Google has confessed that a capacity miscalculation was responsible for the outage of its Gmail webmail service on Monday.
The Gmail service was down for under two hours, but inevitably attracted major attention as millions were left without their email.
"We know how many people rely on Gmail for personal and professional communications, and we take it very seriously when there's a problem with the service," said Google on the Gmail blog.
"Thus, right up front, I'd like to apologise to all of you — today's outage was a Big Deal, and we're treating it as such. We've already thoroughly investigated what happened, and we're currently compiling a list of things we intend to fix or improve as a result of the investigation."
Google explains that a miscalculation when servers were taken offline for routine maintenance caused the problem.
"…we had slightly underestimated the load which some recent changes (ironically, some designed to improve service availability) placed on the request routers — servers which direct web queries to the appropriate Gmail server for response."

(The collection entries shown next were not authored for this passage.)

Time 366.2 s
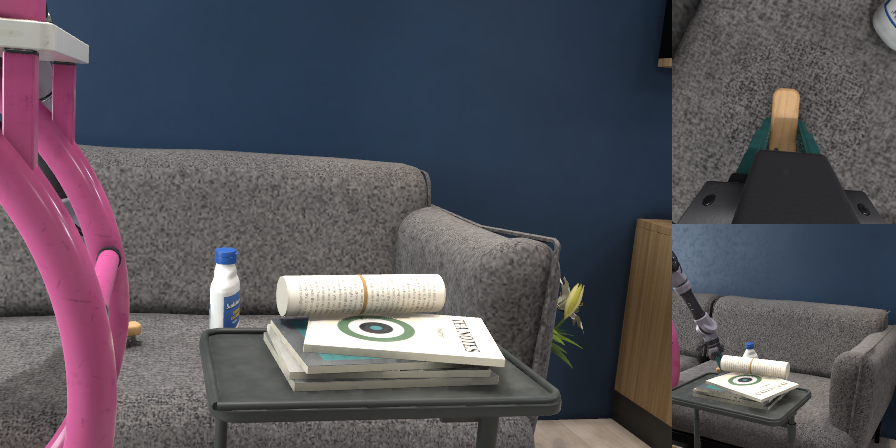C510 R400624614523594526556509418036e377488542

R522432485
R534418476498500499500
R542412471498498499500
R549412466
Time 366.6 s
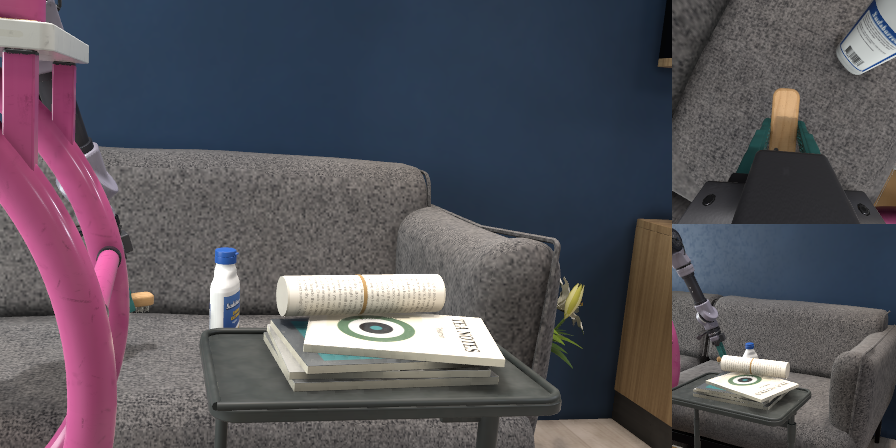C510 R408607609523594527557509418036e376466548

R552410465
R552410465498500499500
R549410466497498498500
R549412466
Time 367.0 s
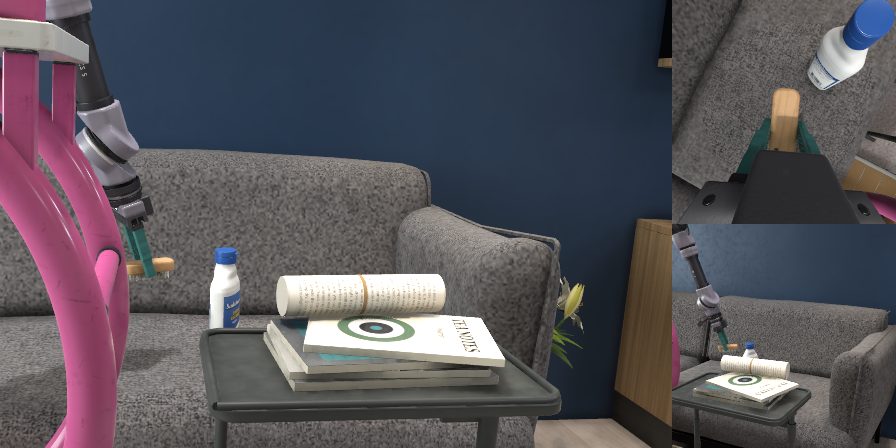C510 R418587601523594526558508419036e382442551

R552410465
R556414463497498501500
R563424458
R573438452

The company also explained that it has already started to introduce measures to stop this kind of outage occurring again – although the adverse PR generated by the problem will not aid in Google's desire to get businesses to leave traditional email solutions and move to webmail.
"What's next: We've turned our full attention to helping ensure this kind of event doesn't happen again. Some of the actions are straightforward and are already done — for example, increasing request router capacity well beyond peak demand to provide headroom.
"Some of the actions are more subtle — for example, we have concluded that request routers don't have sufficient failure isolation
"We'll be hard at work over the next few weeks implementing these and other Gmail reliability improvements — Gmail remains more than 99.9% available to all users, and we're committed to keeping events like today's notable for their rarity."